Top2: An AI chatbot on select product pages of your ecommerce channel partner’s website

Most of the global consumer product manufacturers sell online via e-commerce channel partners and even if they have a direct-to-consumer strategy, it is likely that a bulk of the online revenue is still coming from e-commerce channel partners. If you are one such brand and if you are thinking how can an AI chatbot help you drives more sales, why not explore with your e-commerce channel partner the possibility of having your AI assistant on your product pages of their website? An AI chatbot trained about your products that can answer questions of consumers instantly is a great tool to differentiate your brand from your competition selling on the same channel partner’s website. But it does not stop just there. Remember the conversation data still comes to you (it is your AI chatbot after all and all interactions with the ai bot gets saved) and your marketers get to benefit from all the insights hidden in these conversations.
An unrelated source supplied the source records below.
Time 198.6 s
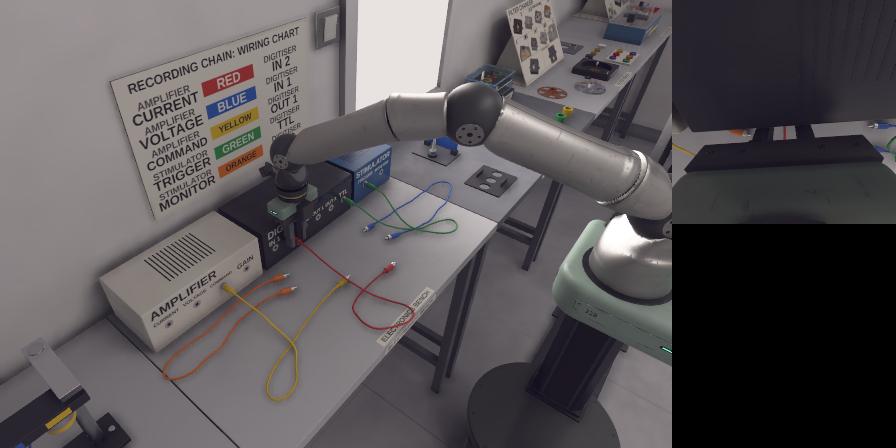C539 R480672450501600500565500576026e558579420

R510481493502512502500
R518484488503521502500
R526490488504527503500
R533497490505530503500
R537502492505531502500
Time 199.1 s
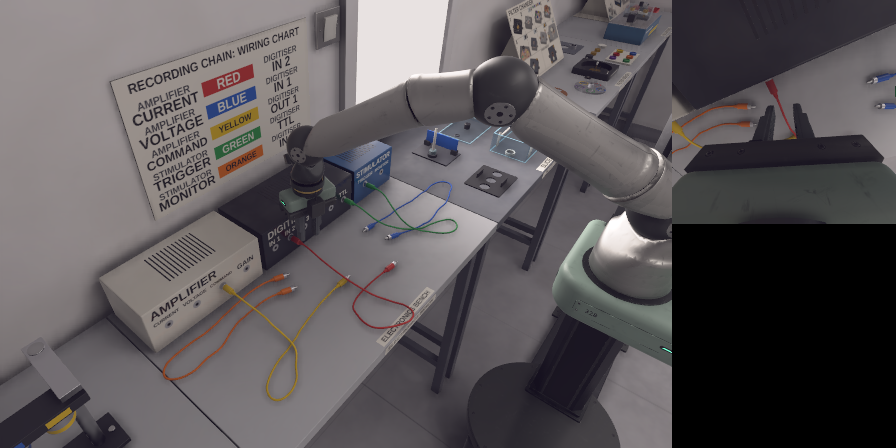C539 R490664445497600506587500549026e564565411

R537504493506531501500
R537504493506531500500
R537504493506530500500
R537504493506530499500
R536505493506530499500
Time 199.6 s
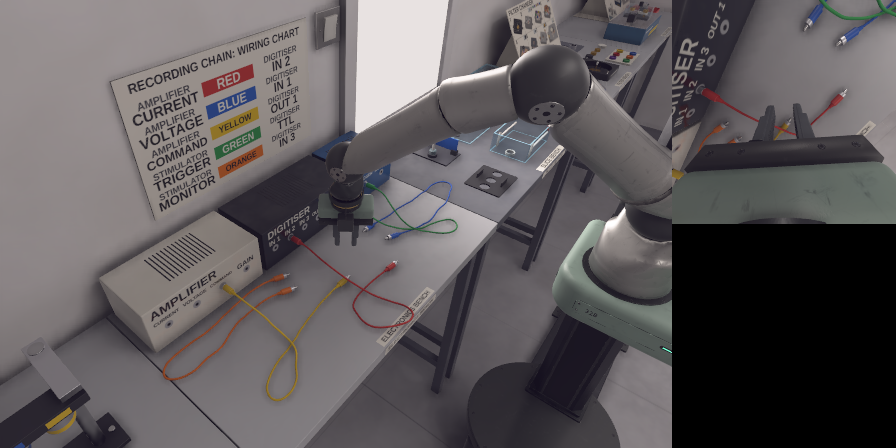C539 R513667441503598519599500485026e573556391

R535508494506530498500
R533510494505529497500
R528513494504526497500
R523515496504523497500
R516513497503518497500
Top3: An AI chatbot available through a simple QR Code on your retail partner’s store

Is chatbot technology only for the online world? No, they are not and infact they can be your differentiator even in physical stores. Your consumers are buying your products from retail stores and you are left at the mercy of the store associate to sell your products. Why not have your chatbot made available through a branded QR Code inside the store? Your consumer has a question on your product, she scans the QR Code and your AI assistant pops up in her mobile phone assisting her with her questions, connecting her to your in-house experts seamlessly and also probably offering her a personalised discount voucher instantly. Wouldn’t that disrupt your competition? One such great example is Dulux paints, the No1 paints brand in UK that launched their AI assistant in Homebase stores in UK. (If you are based in London and you want to see first-hand how this works, you should visit one of the Homebase stores and check it out yourself.)
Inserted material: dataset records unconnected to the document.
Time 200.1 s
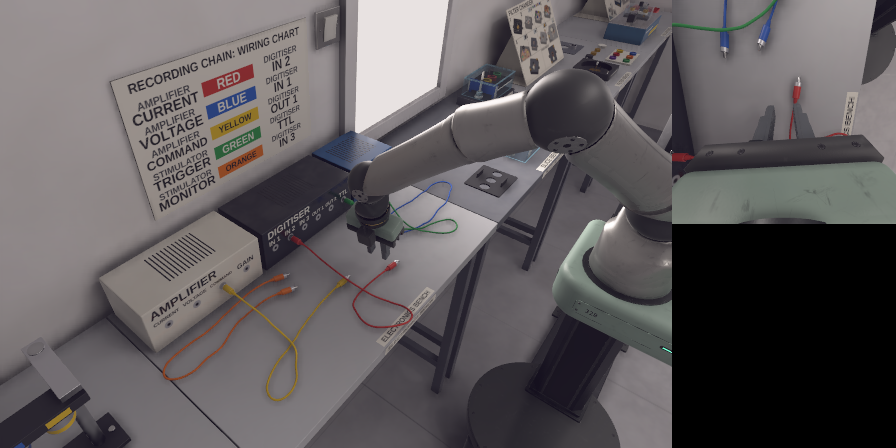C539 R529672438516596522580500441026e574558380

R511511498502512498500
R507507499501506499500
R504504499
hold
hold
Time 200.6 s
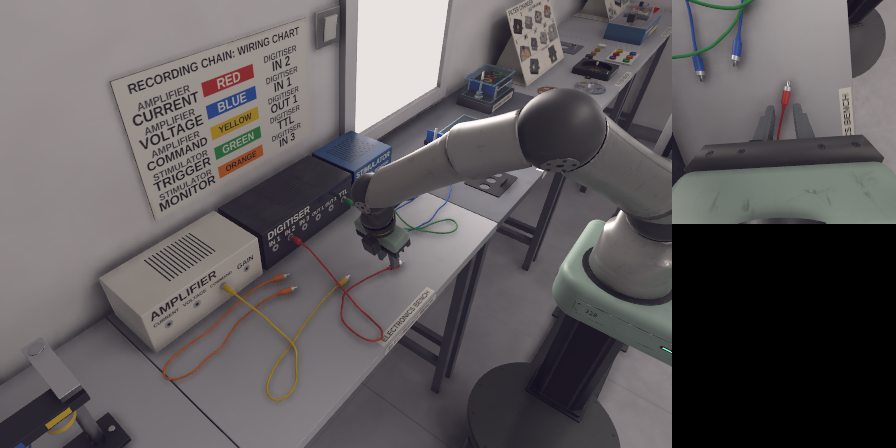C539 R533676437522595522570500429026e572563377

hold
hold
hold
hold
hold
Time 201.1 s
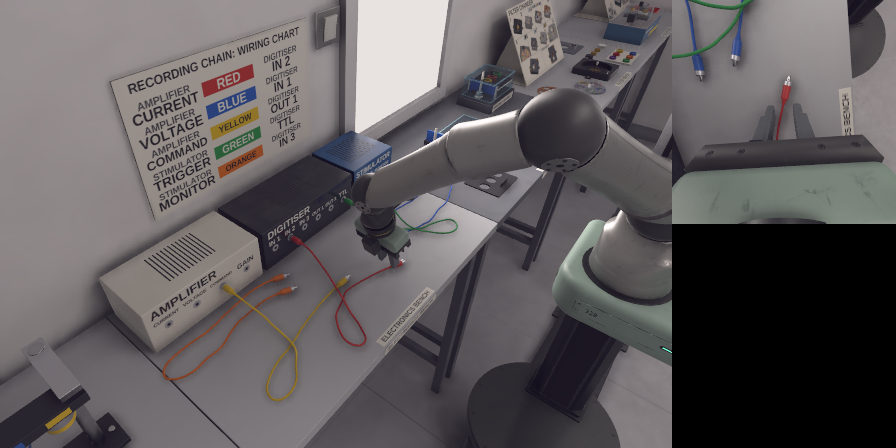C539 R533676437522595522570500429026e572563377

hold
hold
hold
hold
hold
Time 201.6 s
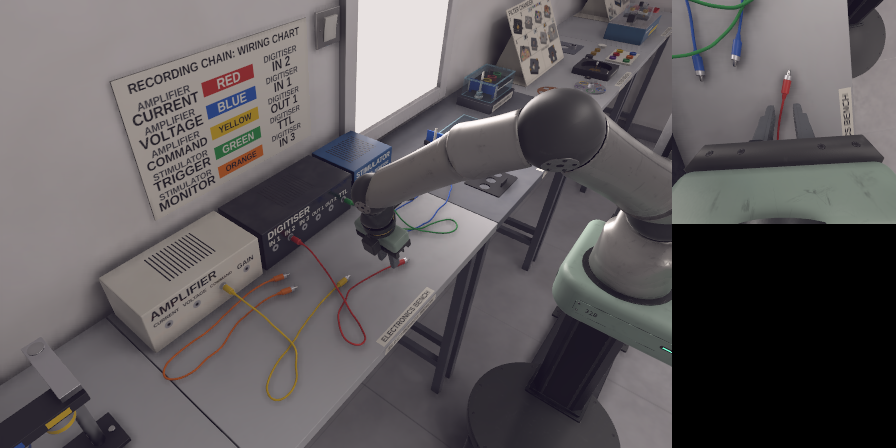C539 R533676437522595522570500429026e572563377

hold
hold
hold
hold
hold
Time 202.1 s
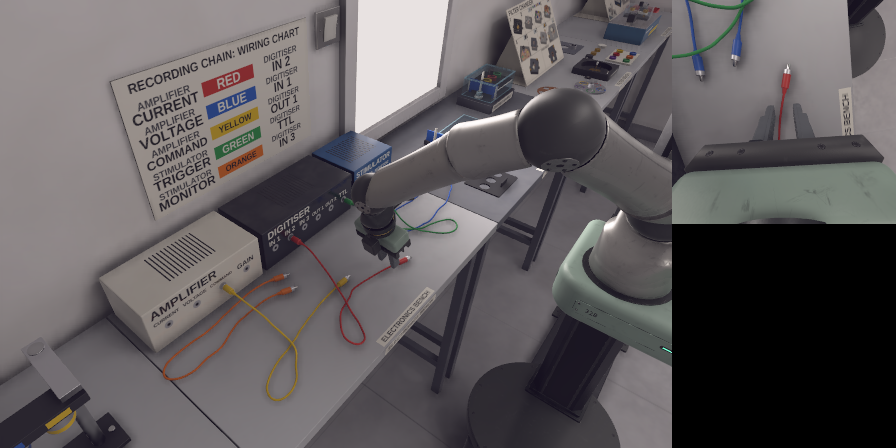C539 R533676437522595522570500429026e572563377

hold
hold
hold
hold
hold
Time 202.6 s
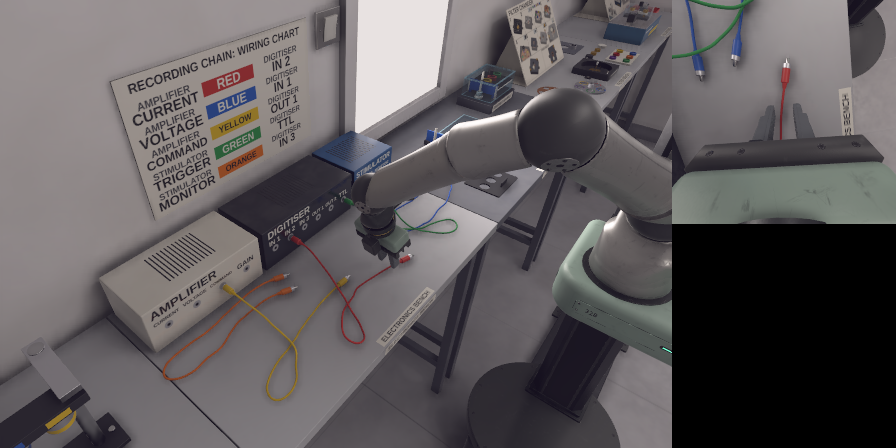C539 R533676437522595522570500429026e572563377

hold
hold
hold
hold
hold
Top4: An AI chatbot that converts banners into conversations using Conversational Ads

Digital Ads in the form of intelligent conversational interfaces gives your brand marketers a new and powerful way to engage your consumers and drive productive outcomes. Banner ads are one directional and non-interactive while conversational Ads are two way interactions that can be personalised to the consumer’s context at scale. Also, imagine the effort and cost this saves you from creating a maze of landing pages, forms and navigation steps on your website prior to launching your Ad campaign only to get people come on your website. With conversational Ads, you engage the right customers instantly and drive meaningful outcomes.

In summary, even if consumers do not buy products from the manufacturer’s websites directly, consumers still expect their favourite brands to serve them and help them make the right choice. AI chatbots offer consumer product manufacturers a whole new opportunity to engage their consumers and differentiate from competition and here are the top 4 ai chatbot use cases   for CPG companies

  • An AI Chatbot on the brand’s website helping consumers with their product research.

  • An AI chatbot that runs on product pages of the e-commerce channel partner’s website helping consumers with their product choice on behalf of the manufacturer bringing the insights back to the brand.

  • An AI chatbot available through a simple QR Code in the retail partner’s store to engage in-store consumers and answer her questions.

  • An AI chatbot that converts banners into conversations using Conversational Ads.